The Fox at the Fence Line
I wasn't supposed to be at Tyler's pool party. I was just the girl whose cat ran away, the one nobody really noticed. But here I was, standing awkwardly by the edge of the pool while everyone else played padel on the court beyond the fence.
"You're not gonna swim?"
I turned to find Maya—actual Maya, the one who'd moved here freshman year and immediately become everyone's crush. Her hair was wet, droplets sliding down her neck. I felt my face heat up.
"I... forgot my suit," I lied. Smooth.
Maya laughed. "That's okay. You can help me with this instead."
She pointed to a plastic bag floating in the shallow end. Inside, a single goldfish swam in circles, looking utterly betrayed.
"Tyler's cousin won it at the carnival and decided to prank him," she explained, rolling her eyes. "But now we have to rescue it before his mom sees."
We fished the bag out with a net. The goldfish—she named it Finn—needed a proper home. But where?
"My place," I heard myself say. "My mom has this empty tank from when I was little."
"Perfect."
Maya insisted on walking with me. We talked about everything—school, how fake everyone could be, how she missed her old cat back in California. It felt easy. Real.
A flash of orange fur darted across someone's yard ahead.
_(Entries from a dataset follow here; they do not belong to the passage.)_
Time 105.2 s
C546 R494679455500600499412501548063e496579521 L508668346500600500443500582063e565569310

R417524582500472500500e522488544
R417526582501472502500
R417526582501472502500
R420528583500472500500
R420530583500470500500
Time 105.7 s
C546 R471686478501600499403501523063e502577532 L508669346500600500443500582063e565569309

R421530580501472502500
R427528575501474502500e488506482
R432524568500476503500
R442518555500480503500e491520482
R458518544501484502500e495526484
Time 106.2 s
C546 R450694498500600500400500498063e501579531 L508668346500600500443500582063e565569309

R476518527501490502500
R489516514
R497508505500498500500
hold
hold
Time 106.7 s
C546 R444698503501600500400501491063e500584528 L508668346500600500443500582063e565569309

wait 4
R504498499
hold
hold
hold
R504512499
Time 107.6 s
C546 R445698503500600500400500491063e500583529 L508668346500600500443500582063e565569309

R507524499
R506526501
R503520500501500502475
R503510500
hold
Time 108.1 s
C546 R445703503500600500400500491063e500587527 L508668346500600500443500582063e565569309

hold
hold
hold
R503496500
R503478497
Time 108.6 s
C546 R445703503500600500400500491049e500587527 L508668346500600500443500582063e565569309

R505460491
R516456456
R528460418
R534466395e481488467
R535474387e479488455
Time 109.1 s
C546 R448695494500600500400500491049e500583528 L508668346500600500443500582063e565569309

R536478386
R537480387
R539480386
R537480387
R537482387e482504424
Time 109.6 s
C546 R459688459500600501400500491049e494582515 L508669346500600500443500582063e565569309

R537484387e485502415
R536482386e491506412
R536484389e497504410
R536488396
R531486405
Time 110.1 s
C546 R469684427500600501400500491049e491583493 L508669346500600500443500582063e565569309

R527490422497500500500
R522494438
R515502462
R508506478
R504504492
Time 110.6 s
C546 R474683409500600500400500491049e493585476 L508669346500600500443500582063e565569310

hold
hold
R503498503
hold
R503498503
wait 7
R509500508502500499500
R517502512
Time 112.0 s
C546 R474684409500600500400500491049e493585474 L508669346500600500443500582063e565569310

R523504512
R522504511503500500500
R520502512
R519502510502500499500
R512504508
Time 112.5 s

"Wait—is that your cat?" Maya asked.
My heart stopped. "Mittens?"
The fox—a actual fox, sleek and wild—slipped through a gap in the fence. Behind it, my cat trotted confidently, like they were old friends.
"No way," Maya breathed. "Your cat runs with foxes now? That's literally the most metal thing I've ever heard."
We followed them at a distance, watching the fox and my cat move together through backyard after backyard until finally, my cat veered off toward my front porch. The fox paused, looked back once—almost like it was acknowledging us—then vanished into the woods.
Mittens acted like nothing had happened. But I knew better.
"So," Maya said, stepping closer. "About that goldfish... you want to come back tomorrow? Help me set up the tank?"
I smiled. "Yeah. I'd like that."
Later, lying in bed with Finn's new tank bubbling softly on my nightstand, I realized something: maybe I wasn't just the girl whose cat ran away. Maybe I was the girl whose cat ran with foxes. The girl who'd finally made a real friend. The girl who'd accidentally rescued a goldfish and, somehow, rescued herself too.